老いの住まい No.12
本間郁子
特養ホームのグループホーム
グループホームと介護保険
旧厚生省が痴呆症の老人を対象にグループホームのモデル事業を始めたのが1994年だった。国も当初は、特養ホームに併設するグループホームを積極的に推進しており、モデル事業としていち早く取り組み始めた施設が6年経った現在、どのような経過をたどってきたか訪ねてみた。

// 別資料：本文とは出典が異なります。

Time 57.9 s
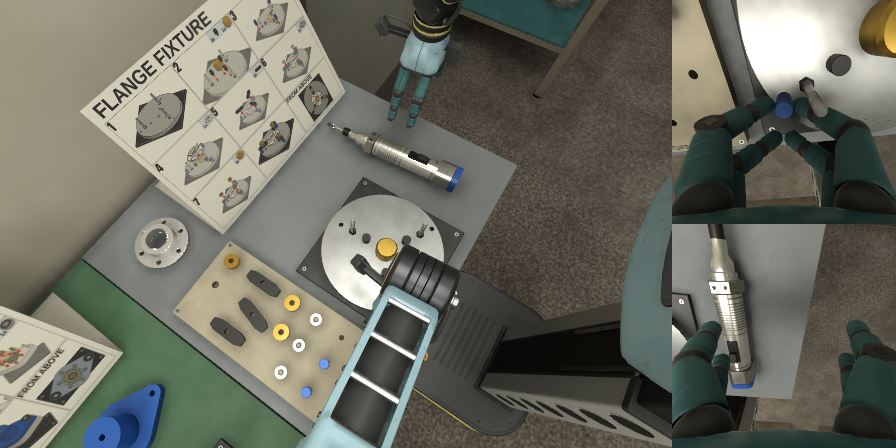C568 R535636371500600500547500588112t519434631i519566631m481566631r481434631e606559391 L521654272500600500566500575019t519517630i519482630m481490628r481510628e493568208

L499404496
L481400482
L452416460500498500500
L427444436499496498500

居室が3つのフロアに分かれている特養ホームの1つのフロアに増築されたグループホームは、ドアで仕切られ側に大きな犬が心地よさそうに寝そべっていた。ドアを開けながら「こんにちは」と声をかげると、側で寝ていた犬が誰だと言わんばかりに重いまぶたをうっすらと開けて私たちをチラッと見たが、面倒臭そうにまた寝てしまった。
居間のソファーに座っていた一人の女性が、すぐに立ち上がってきて「あらっまあ、よくいらっしゃいました。どうぞ、どうぞ」と私たちをリビングに案内した。
その女性は、茶のスカートにあったかそうなグレイのモヘアのセーターを着て、首にはスカーフを巻いていた。髪にはパーマがかかり、櫛がきちんと入っていた。言葉も丁寧で、笑顔で迎えてくれる態度に親戚の家を訪ねたような気持ちにさせた。手馴れた感じでテーブルの上の急須を引き寄せお茶葉を入れてポットから湯を注いだ。湯のみにお茶を入れて「粗茶ばかりで何にもありませんけど、どうぞ」と私たちにすすめた。